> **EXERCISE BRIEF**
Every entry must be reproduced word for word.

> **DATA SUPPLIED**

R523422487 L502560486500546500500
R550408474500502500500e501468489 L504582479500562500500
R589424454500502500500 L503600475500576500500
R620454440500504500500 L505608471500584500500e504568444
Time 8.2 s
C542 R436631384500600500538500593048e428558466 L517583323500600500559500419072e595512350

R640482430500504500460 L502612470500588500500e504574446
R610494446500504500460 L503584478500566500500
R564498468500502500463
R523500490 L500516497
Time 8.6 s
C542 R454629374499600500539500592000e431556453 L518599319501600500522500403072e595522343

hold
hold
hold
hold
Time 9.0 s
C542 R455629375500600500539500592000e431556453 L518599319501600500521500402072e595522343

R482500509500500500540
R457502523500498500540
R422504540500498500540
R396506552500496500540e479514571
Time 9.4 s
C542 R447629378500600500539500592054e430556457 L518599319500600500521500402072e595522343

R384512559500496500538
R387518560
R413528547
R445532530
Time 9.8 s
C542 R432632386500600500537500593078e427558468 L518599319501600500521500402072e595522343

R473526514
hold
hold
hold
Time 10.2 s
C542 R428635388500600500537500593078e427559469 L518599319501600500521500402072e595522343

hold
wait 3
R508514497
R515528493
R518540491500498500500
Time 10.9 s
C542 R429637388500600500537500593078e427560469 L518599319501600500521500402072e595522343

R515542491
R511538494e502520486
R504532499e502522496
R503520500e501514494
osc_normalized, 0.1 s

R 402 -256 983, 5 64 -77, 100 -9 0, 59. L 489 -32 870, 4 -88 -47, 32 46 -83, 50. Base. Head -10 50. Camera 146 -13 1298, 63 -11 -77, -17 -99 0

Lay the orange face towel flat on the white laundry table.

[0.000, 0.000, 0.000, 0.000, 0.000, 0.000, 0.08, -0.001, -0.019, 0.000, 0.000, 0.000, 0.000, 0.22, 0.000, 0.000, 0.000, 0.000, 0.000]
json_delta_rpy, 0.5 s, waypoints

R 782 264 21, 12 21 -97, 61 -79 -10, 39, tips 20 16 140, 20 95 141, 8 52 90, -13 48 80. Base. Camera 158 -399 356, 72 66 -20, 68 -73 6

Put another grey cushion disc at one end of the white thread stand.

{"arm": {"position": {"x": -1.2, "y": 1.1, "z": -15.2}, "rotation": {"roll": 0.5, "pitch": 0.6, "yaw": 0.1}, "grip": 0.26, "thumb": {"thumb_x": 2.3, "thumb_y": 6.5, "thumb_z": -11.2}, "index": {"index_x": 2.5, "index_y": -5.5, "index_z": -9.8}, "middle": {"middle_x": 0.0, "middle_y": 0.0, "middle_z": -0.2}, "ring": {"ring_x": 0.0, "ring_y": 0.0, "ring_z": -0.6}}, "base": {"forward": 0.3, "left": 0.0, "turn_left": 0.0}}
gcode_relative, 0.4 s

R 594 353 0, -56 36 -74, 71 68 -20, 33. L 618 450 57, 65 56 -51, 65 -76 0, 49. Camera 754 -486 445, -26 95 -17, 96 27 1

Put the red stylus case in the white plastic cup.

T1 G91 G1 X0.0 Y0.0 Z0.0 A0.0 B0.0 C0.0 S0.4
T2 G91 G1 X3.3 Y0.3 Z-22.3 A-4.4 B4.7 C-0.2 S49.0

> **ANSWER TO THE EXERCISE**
R523422487 L502560486500546500500
R550408474500502500500e501468489 L504582479500562500500
R589424454500502500500 L503600475500576500500
R620454440500504500500 L505608471500584500500e504568444
Time 8.2 s
C542 R436631384500600500538500593048e428558466 L517583323500600500559500419072e595512350

R640482430500504500460 L502612470500588500500e504574446
R610494446500504500460 L503584478500566500500
R564498468500502500463
R523500490 L500516497
Time 8.6 s
C542 R454629374499600500539500592000e431556453 L518599319501600500522500403072e595522343

hold
hold
hold
hold
Time 9.0 s
C542 R455629375500600500539500592000e431556453 L518599319501600500521500402072e595522343

R482500509500500500540
R457502523500498500540
R422504540500498500540
R396506552500496500540e479514571
Time 9.4 s
C542 R447629378500600500539500592054e430556457 L518599319500600500521500402072e595522343

R384512559500496500538
R387518560
R413528547
R445532530
Time 9.8 s
C542 R432632386500600500537500593078e427558468 L518599319501600500521500402072e595522343

R473526514
hold
hold
hold
Time 10.2 s
C542 R428635388500600500537500593078e427559469 L518599319501600500521500402072e595522343

hold
wait 3
R508514497
R515528493
R518540491500498500500
Time 10.9 s
C542 R429637388500600500537500593078e427560469 L518599319501600500521500402072e595522343

R515542491
R511538494e502520486
R504532499e502522496
R503520500e501514494
osc_normalized, 0.1 s

R 402 -256 983, 5 64 -77, 100 -9 0, 59. L 489 -32 870, 4 -88 -47, 32 46 -83, 50. Base. Head -10 50. Camera 146 -13 1298, 63 -11 -77, -17 -99 0

Lay the orange face towel flat on the white laundry table.

[0.000, 0.000, 0.000, 0.000, 0.000, 0.000, 0.08, -0.001, -0.019, 0.000, 0.000, 0.000, 0.000, 0.22, 0.000, 0.000, 0.000, 0.000, 0.000]
json_delta_rpy, 0.5 s, waypoints

R 782 264 21, 12 21 -97, 61 -79 -10, 39, tips 20 16 140, 20 95 141, 8 52 90, -13 48 80. Base. Camera 158 -399 356, 72 66 -20, 68 -73 6

Put another grey cushion disc at one end of the white thread stand.

{"arm": {"position": {"x": -1.2, "y": 1.1, "z": -15.2}, "rotation": {"roll": 0.5, "pitch": 0.6, "yaw": 0.1}, "grip": 0.26, "thumb": {"thumb_x": 2.3, "thumb_y": 6.5, "thumb_z": -11.2}, "index": {"index_x": 2.5, "index_y": -5.5, "index_z": -9.8}, "middle": {"middle_x": 0.0, "middle_y": 0.0, "middle_z": -0.2}, "ring": {"ring_x": 0.0, "ring_y": 0.0, "ring_z": -0.6}}, "base": {"forward": 0.3, "left": 0.0, "turn_left": 0.0}}
gcode_relative, 0.4 s

R 594 353 0, -56 36 -74, 71 68 -20, 33. L 618 450 57, 65 56 -51, 65 -76 0, 49. Camera 754 -486 445, -26 95 -17, 96 27 1

Put the red stylus case in the white plastic cup.

T1 G91 G1 X0.0 Y0.0 Z0.0 A0.0 B0.0 C0.0 S0.4
T2 G91 G1 X3.3 Y0.3 Z-22.3 A-4.4 B4.7 C-0.2 S49.0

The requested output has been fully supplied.